Real-time data brings about different challenges in terms of storing and serving collected and process data. Data tends to have different access patterns, latency, or consistency requirements, impacting how data needs to be stored and served.

Sinks

Sinks typically relate to the last stage of the data pipeline, in which the data is exported to a target system. A given data flow can have multiple sinks, should you need to export data to different systems from the same data source. This is something quite typical in real-time data, where fit for purpose integrations are common-place.

Storage Layer

To properly handle the different needs arising from real-time processing, it is important to have the appropriate systems to handle the type of workload and access pattern for the data. Depending on how the data is consumed and the volume/velocity of data, there might to complement the data platform with OLAP, OLTP, HTAP, or search engine systems.

For dashboard/aggregations type of use case, OLAP types of databases offer lower latency than typical data lake/data warehouse components. Facebook previously described how they used their in-house database Scuba, to support query deep dives and real-time dashboard aggregations for use cases such as performance monitoring, trend analysis, and pattern mining. Netflix discussed their use of Druid — an open source OLAP database, for powering their real-time insights. Other well-known open-source alternatives are Clickhouse and Pinot.

OLTP for Online transactional processing is a type of database that would typically be leveraged as part of a core production system.
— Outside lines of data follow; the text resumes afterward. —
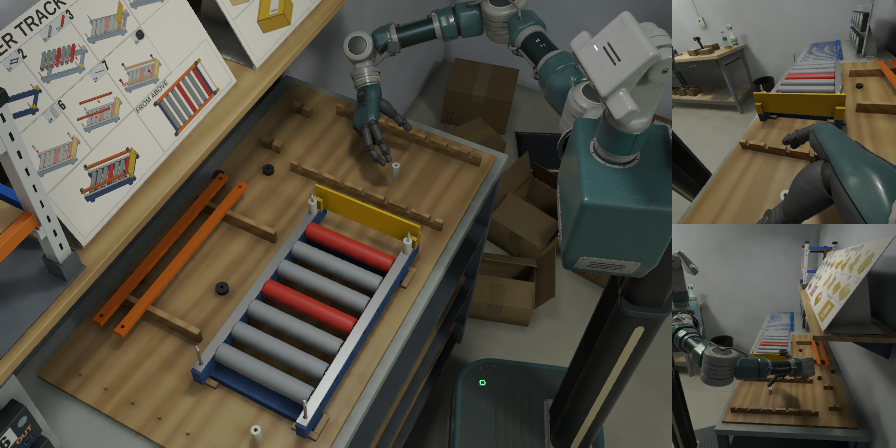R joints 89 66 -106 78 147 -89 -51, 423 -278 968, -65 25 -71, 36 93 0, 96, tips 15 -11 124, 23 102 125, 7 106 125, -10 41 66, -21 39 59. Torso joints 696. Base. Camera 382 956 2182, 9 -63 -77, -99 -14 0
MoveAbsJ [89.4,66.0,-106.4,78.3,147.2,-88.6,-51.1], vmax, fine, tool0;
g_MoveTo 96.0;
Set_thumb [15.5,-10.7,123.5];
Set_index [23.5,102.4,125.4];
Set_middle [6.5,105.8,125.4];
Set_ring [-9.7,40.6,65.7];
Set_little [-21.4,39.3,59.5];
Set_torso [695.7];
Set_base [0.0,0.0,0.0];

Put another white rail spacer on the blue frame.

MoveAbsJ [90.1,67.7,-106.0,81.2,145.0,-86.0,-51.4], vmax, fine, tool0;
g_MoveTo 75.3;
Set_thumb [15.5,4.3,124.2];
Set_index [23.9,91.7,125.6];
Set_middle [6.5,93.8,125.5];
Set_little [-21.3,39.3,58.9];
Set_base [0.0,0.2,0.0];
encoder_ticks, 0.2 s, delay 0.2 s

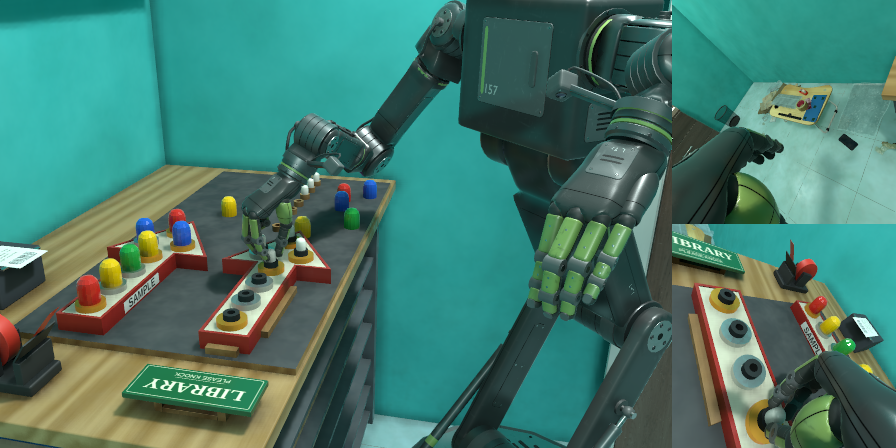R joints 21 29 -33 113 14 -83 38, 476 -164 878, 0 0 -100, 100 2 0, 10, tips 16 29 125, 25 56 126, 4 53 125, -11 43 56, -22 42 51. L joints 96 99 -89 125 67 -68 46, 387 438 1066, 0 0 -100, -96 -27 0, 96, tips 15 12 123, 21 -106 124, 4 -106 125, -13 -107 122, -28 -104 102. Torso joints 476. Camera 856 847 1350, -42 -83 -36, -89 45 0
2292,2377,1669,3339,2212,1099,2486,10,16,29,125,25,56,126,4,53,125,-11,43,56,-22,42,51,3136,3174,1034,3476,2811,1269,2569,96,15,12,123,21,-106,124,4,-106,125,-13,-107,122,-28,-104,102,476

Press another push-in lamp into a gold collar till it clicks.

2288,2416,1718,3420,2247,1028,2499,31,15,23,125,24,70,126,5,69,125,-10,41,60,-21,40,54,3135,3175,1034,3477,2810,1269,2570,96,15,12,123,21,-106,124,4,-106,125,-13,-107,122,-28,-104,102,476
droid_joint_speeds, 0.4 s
In contrast to OLAP databases, OLTP databases are made to deal with comparatively simple queries and handle well both read and write operations. The typical types of databases fitting within this category are the typical relational databases (RDBMS) or NoSQL databases such as MongoDB or DynamoDB.
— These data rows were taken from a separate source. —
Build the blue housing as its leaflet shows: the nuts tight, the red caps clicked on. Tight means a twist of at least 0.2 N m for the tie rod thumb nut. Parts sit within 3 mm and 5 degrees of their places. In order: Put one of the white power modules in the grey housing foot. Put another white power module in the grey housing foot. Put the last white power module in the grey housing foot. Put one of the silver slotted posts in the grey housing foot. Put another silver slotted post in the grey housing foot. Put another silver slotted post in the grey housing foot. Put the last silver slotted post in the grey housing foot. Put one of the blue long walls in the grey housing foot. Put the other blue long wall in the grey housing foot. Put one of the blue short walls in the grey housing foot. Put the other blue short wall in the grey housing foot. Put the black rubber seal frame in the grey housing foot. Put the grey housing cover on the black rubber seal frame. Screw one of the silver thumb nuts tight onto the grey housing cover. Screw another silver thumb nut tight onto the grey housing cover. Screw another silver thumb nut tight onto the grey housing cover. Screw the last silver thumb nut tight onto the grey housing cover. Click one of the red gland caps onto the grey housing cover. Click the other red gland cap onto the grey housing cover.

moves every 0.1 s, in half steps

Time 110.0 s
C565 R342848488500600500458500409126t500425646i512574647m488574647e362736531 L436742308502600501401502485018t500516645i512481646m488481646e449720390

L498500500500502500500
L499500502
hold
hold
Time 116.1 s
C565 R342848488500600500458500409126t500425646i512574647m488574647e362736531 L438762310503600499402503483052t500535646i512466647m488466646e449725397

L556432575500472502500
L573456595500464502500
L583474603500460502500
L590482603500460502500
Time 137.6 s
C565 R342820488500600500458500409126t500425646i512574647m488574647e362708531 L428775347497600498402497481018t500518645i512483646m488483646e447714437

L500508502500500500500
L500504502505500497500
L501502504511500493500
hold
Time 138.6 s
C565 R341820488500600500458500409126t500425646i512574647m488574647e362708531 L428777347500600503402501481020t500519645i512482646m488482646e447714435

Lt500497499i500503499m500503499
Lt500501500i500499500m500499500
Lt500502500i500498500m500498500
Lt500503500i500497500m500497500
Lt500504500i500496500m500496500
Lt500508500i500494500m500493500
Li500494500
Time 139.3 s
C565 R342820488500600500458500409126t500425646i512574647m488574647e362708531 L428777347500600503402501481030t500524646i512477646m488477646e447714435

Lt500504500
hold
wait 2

HTAP for Hybrid Transactional/Analytical Processing offer the ability to handle both OLTP and OLAP type of workloads. Apache Kudu, whose goal is to “enable fast analytics on fast data”, is one of the open-source engine fitting within this category.
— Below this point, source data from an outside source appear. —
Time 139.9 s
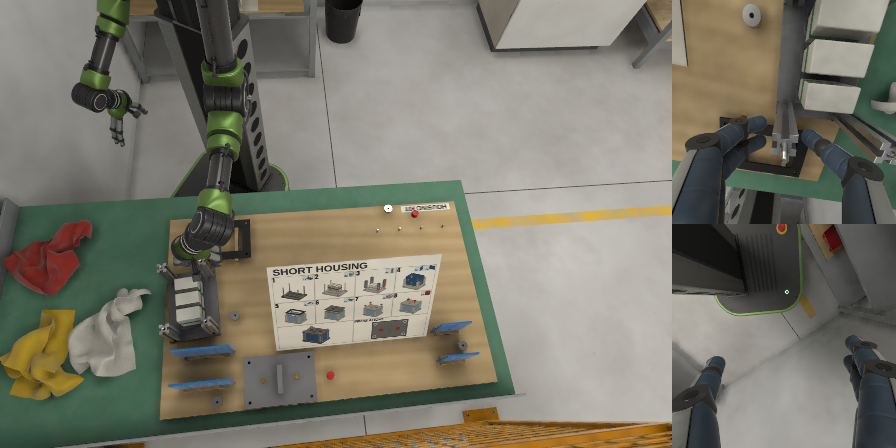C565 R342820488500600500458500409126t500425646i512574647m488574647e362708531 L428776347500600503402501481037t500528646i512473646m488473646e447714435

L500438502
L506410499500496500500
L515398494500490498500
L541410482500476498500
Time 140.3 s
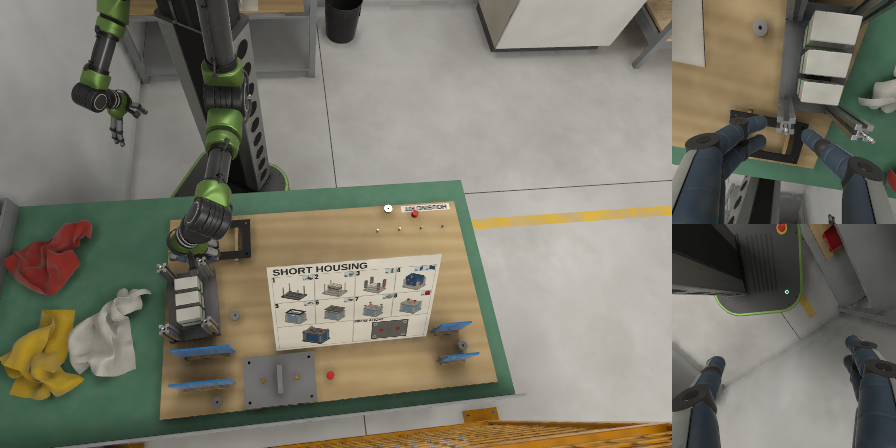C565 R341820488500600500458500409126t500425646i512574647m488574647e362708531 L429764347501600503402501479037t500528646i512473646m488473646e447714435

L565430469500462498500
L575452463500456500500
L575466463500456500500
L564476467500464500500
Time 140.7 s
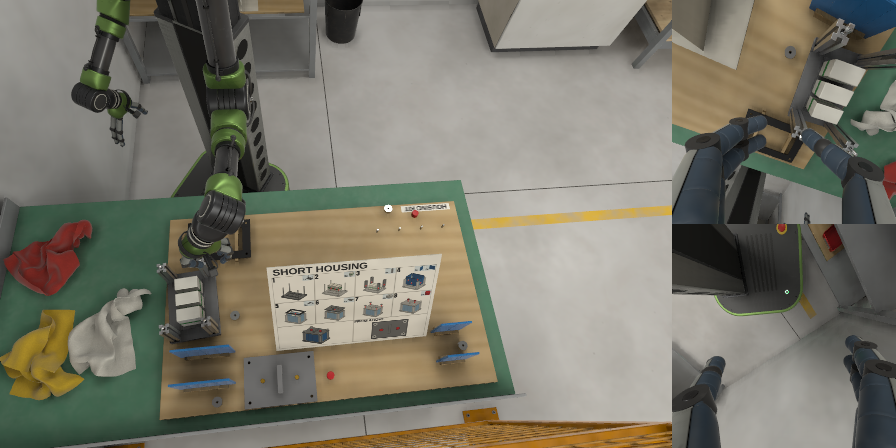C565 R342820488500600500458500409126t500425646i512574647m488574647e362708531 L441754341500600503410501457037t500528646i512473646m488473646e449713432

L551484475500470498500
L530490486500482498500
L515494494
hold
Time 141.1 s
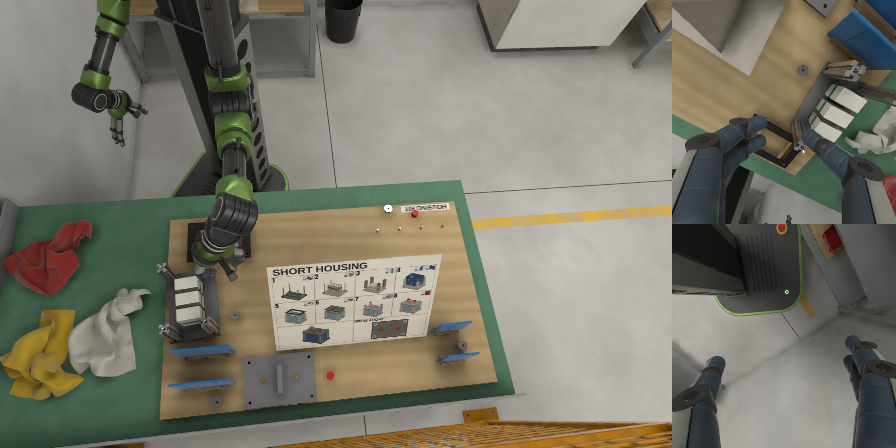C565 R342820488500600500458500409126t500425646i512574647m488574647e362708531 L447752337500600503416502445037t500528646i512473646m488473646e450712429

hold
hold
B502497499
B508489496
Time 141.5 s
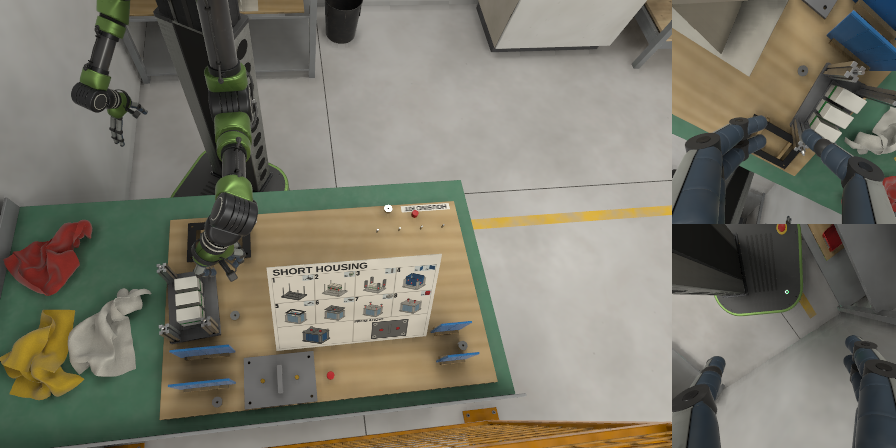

Search Engines such as Elastic search can be integrated with dashboard solutions such as Grafana or Kibana for real-time analytics, but the real value is derived when performing specific search analytics, significantly decreasing the queries' latency run.

Data warehouses: There are two main architectures for dealing with real-time data, the lambda and kappa architecture. When wanting to leverage the benefit of real-time events and consistency guaranteed of batch processing, there is a need for higher complexity in leveraging a lambda architecture. The lambda architecture requires a partial duplication of code for the batch and real-time “speed” layer. The other architecture is that of Kappa, which does not provide such a high consistency guarantee. Still, it provides a much simpler computation; both the current (i.e., real-time) and historical data are served from the same flow of events.

DATA LAKE / WAREHOUSE

Staging Layer

When ingesting data in a staging layer of the data warehouse, different approaches are considered when looking to structure the event data.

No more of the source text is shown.